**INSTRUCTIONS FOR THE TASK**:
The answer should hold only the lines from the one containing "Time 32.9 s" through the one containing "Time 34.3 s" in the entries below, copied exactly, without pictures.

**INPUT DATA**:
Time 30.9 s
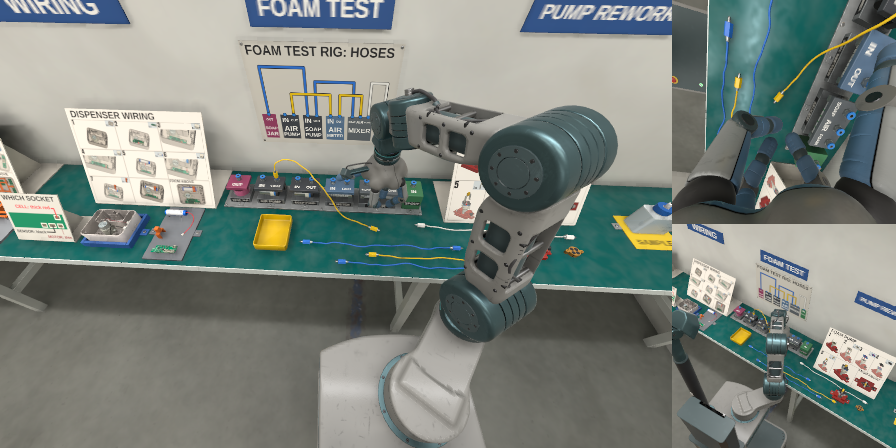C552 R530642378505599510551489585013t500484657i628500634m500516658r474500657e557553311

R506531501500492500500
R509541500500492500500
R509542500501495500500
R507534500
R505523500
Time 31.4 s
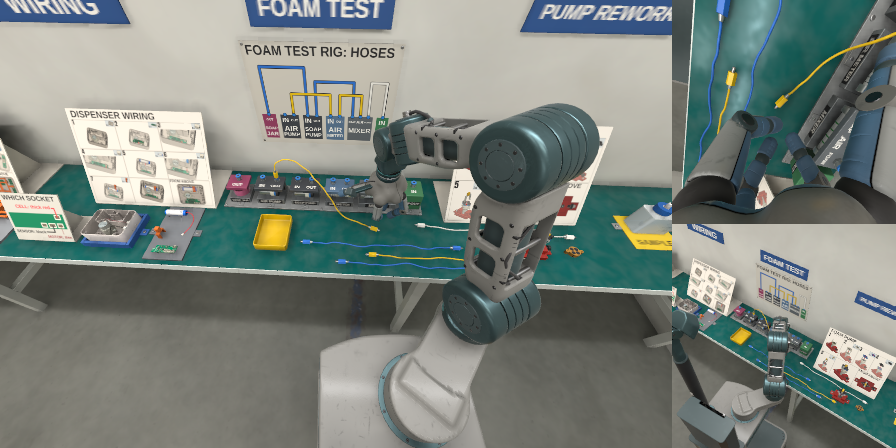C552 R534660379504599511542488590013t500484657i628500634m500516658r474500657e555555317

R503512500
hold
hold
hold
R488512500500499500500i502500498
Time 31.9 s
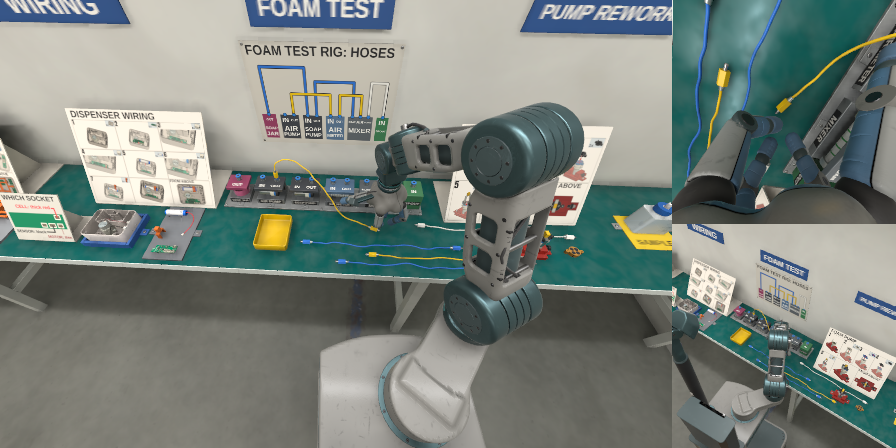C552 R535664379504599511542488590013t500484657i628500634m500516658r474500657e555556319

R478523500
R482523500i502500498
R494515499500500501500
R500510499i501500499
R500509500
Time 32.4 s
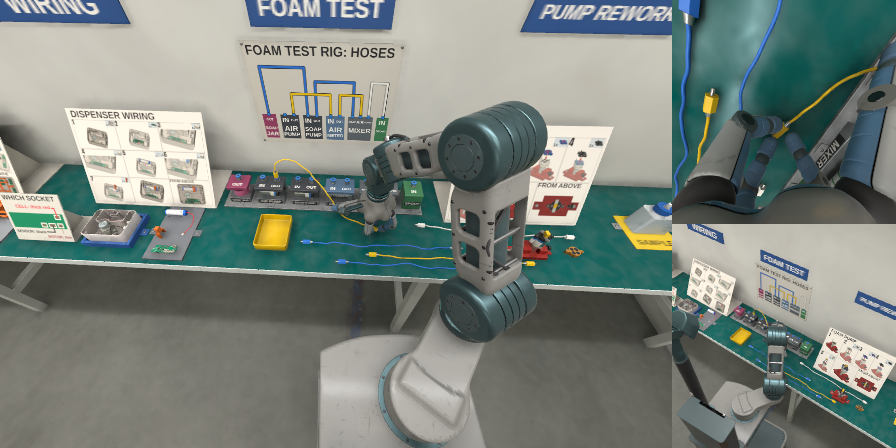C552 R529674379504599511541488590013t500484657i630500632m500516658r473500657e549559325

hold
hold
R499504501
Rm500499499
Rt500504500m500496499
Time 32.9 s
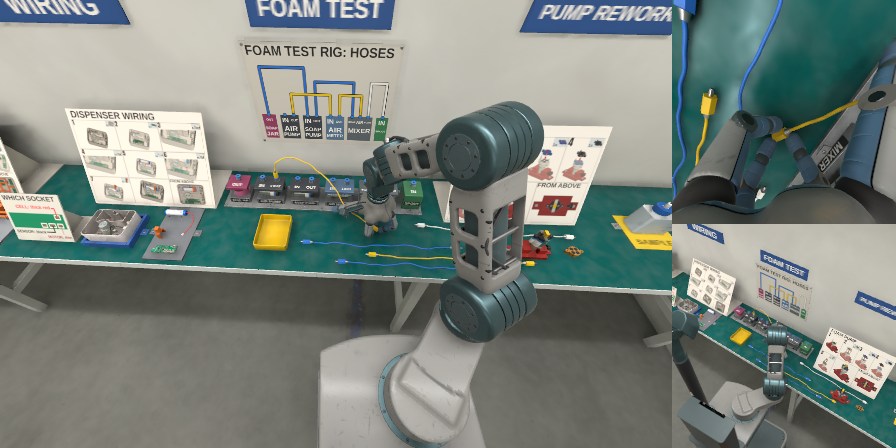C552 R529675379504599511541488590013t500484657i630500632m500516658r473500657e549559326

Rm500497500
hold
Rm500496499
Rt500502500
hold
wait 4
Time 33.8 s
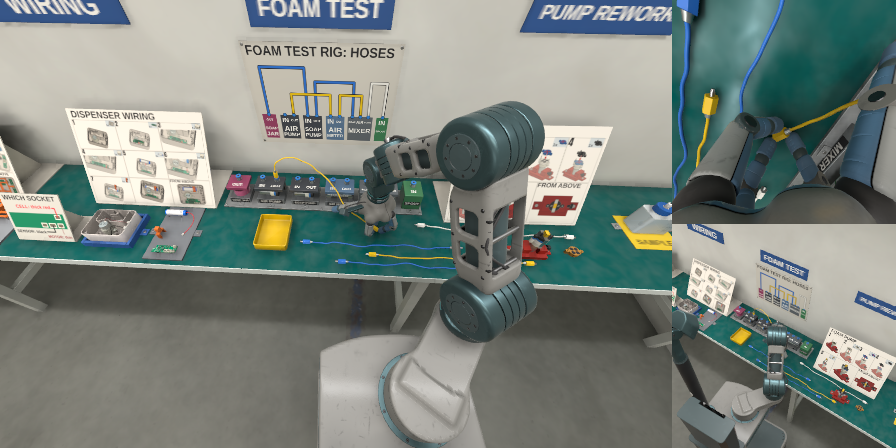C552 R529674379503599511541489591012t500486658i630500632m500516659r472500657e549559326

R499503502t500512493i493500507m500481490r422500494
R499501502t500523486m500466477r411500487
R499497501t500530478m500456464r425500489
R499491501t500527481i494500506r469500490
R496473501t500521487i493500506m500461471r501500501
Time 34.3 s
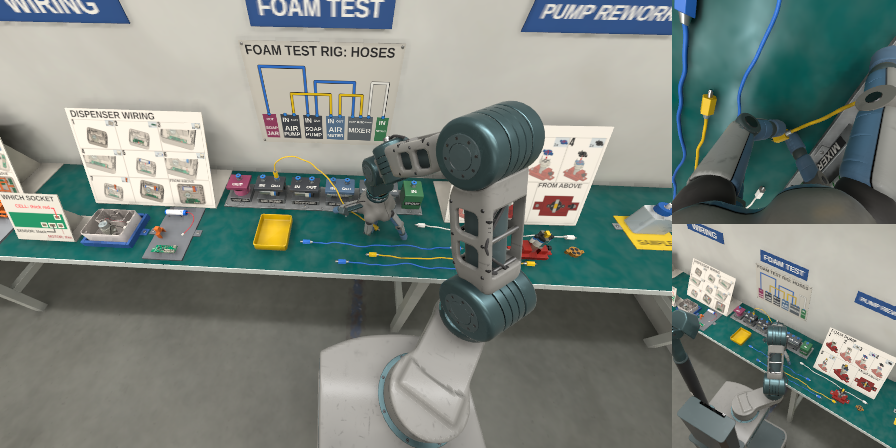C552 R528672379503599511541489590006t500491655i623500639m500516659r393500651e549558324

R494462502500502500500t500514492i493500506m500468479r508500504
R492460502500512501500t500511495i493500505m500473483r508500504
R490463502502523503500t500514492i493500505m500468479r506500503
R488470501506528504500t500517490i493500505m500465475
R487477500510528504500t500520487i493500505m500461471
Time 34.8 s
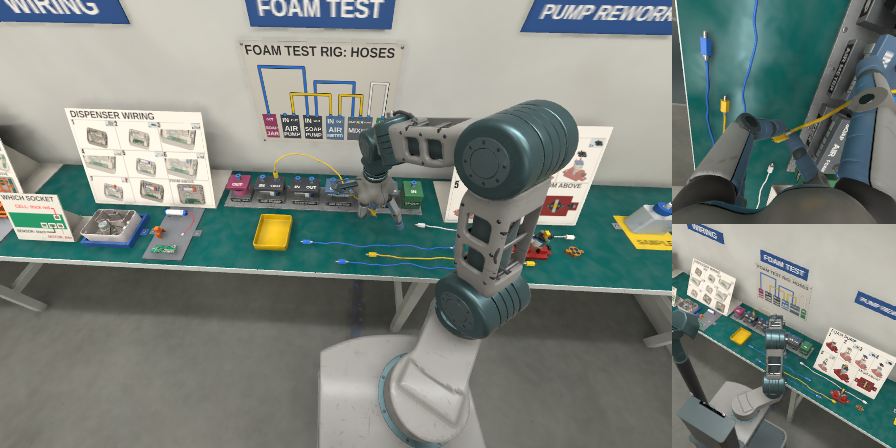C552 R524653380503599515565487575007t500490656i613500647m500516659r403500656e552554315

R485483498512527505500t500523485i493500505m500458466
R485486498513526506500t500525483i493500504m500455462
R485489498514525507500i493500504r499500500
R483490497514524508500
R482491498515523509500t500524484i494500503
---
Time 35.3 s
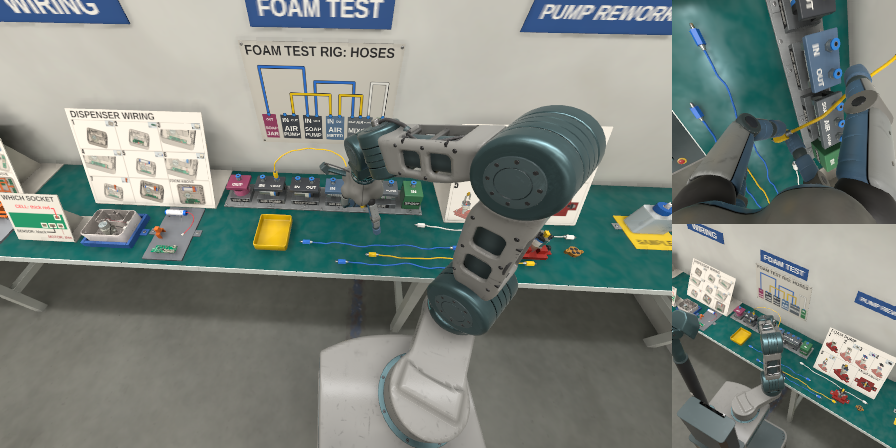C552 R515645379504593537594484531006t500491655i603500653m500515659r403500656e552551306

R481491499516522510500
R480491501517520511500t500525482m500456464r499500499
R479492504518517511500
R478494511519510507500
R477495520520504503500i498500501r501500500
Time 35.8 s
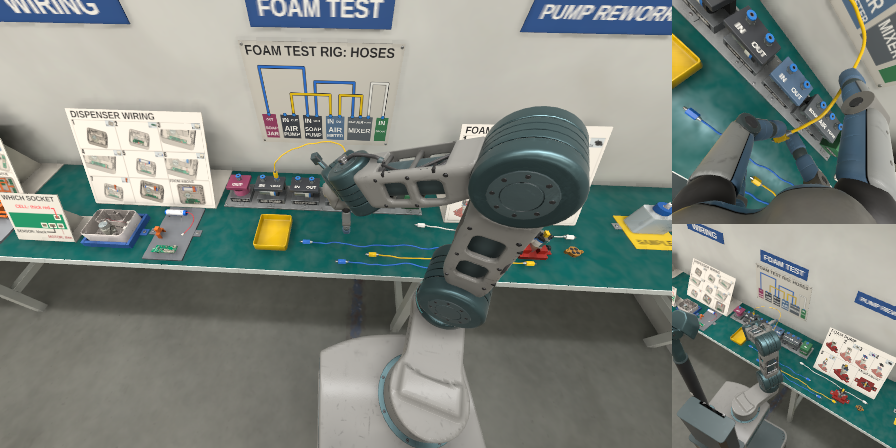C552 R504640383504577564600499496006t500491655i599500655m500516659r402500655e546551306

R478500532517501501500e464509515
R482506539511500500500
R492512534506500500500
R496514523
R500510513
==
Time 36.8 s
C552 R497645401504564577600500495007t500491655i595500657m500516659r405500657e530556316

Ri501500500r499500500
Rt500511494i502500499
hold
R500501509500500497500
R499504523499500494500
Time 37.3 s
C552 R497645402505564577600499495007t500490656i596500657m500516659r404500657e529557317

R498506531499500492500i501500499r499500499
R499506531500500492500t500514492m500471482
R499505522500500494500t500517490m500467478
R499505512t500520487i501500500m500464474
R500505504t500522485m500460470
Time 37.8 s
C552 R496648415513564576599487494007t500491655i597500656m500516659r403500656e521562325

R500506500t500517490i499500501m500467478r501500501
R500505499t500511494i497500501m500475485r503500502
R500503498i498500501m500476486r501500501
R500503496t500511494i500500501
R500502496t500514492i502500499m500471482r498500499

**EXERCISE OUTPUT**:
Time 32.9 s
C552 R529675379504599511541488590013t500484657i630500632m500516658r473500657e549559326

Rm500497500
hold
Rm500496499
Rt500502500
hold
wait 4
Time 33.8 s
C552 R529674379503599511541489591012t500486658i630500632m500516659r472500657e549559326

R499503502t500512493i493500507m500481490r422500494
R499501502t500523486m500466477r411500487
R499497501t500530478m500456464r425500489
R499491501t500527481i494500506r469500490
R496473501t500521487i493500506m500461471r501500501
Time 34.3 s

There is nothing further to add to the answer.